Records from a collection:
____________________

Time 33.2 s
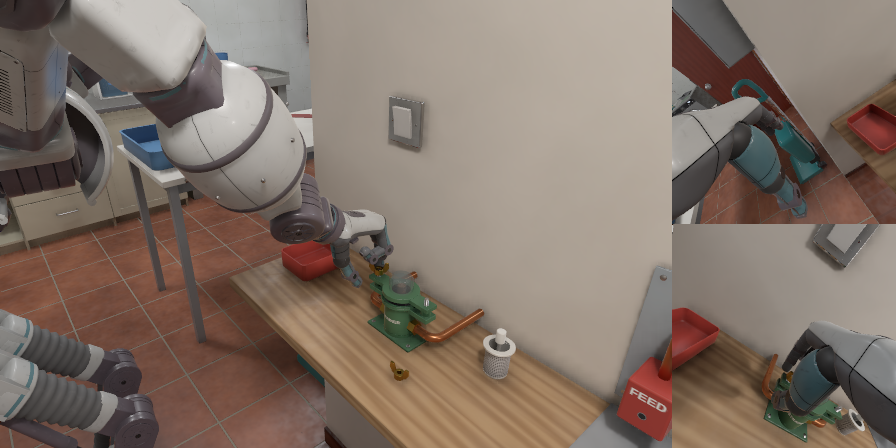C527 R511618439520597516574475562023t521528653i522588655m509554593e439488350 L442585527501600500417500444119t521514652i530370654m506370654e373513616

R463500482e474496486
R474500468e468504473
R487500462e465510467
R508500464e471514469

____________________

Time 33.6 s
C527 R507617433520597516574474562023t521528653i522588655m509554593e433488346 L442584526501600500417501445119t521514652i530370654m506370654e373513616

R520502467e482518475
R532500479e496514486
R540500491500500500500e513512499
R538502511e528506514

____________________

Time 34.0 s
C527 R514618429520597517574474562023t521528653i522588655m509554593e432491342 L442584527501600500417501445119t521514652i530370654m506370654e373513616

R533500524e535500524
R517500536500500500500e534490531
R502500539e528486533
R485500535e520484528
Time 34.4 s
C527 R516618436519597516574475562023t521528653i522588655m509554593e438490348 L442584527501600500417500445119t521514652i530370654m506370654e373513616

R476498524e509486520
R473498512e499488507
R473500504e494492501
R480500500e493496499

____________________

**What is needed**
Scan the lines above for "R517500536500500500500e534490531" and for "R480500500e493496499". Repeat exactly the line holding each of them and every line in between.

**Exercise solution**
R517500536500500500500e534490531
R502500539e528486533
R485500535e520484528
Time 34.4 s
C527 R516618436519597516574475562023t521528653i522588655m509554593e438490348 L442584527501600500417500445119t521514652i530370654m506370654e373513616

R476498524e509486520
R473498512e499488507
R473500504e494492501
R480500500e493496499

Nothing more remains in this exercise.